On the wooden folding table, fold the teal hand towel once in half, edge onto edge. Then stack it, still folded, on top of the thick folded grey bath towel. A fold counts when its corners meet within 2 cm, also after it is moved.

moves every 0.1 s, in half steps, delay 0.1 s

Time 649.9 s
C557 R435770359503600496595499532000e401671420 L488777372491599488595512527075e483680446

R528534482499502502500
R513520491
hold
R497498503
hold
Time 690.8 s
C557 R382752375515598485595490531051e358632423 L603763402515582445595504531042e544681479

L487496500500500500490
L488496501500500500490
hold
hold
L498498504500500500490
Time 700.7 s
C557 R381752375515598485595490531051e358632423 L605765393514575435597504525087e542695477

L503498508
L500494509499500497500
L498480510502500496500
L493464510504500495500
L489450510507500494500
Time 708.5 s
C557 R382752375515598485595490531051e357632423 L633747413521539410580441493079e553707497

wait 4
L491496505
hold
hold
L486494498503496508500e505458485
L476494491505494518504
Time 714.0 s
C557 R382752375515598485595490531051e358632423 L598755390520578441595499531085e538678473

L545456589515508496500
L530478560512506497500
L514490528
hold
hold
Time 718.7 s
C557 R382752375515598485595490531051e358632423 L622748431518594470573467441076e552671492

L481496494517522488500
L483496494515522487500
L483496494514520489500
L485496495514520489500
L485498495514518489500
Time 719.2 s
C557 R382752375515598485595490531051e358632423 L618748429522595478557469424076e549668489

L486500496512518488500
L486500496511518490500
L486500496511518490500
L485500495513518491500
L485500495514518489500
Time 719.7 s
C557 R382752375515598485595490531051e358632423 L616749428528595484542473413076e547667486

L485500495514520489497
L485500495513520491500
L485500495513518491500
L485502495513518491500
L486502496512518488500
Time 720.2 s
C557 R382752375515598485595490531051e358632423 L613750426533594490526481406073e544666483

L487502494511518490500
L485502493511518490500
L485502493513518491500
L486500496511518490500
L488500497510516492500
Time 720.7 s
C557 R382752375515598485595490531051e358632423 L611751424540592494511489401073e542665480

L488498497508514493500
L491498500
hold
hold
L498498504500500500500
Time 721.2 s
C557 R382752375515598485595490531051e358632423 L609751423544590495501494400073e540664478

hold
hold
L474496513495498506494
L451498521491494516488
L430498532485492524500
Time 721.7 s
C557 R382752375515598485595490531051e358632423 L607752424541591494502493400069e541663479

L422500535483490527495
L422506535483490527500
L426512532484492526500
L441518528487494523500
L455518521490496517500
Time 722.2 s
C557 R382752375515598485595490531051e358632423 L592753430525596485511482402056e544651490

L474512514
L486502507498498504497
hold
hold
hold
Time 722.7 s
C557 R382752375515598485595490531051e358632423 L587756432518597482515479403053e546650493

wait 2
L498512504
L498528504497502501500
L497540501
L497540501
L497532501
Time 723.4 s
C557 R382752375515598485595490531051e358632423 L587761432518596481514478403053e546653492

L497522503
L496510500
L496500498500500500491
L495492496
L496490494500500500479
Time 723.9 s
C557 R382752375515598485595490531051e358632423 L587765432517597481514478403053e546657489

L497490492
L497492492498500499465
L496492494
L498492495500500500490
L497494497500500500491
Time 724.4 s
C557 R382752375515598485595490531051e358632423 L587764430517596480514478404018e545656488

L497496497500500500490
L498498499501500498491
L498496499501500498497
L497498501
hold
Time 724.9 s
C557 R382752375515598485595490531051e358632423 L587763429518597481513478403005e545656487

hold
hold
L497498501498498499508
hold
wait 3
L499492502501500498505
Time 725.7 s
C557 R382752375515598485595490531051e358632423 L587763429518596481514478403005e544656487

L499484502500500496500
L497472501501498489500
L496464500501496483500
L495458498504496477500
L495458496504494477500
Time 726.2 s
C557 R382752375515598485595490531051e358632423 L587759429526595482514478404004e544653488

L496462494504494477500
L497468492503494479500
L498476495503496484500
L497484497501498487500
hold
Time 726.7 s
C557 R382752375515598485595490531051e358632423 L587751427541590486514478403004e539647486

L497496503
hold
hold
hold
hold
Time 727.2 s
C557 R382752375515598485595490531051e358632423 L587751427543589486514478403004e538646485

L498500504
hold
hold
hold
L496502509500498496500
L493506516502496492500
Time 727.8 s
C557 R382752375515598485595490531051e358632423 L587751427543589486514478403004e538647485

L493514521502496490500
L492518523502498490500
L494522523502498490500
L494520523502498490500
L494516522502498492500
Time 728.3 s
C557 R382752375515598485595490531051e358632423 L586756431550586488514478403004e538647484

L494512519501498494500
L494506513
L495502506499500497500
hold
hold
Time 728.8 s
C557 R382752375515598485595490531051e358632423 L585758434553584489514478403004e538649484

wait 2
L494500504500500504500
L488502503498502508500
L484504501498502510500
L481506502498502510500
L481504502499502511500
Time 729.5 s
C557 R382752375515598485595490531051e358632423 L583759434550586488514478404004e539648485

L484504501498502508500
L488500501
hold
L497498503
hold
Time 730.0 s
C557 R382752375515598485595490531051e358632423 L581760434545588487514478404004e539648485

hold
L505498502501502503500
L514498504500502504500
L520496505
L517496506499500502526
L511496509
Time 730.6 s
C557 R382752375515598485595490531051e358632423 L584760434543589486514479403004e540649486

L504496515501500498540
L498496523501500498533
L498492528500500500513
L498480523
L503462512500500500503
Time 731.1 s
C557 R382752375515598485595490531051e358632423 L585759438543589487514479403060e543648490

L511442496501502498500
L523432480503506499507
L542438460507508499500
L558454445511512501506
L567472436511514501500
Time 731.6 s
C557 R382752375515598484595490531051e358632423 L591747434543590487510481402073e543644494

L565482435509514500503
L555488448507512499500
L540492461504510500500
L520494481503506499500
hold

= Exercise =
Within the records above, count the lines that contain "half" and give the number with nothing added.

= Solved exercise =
2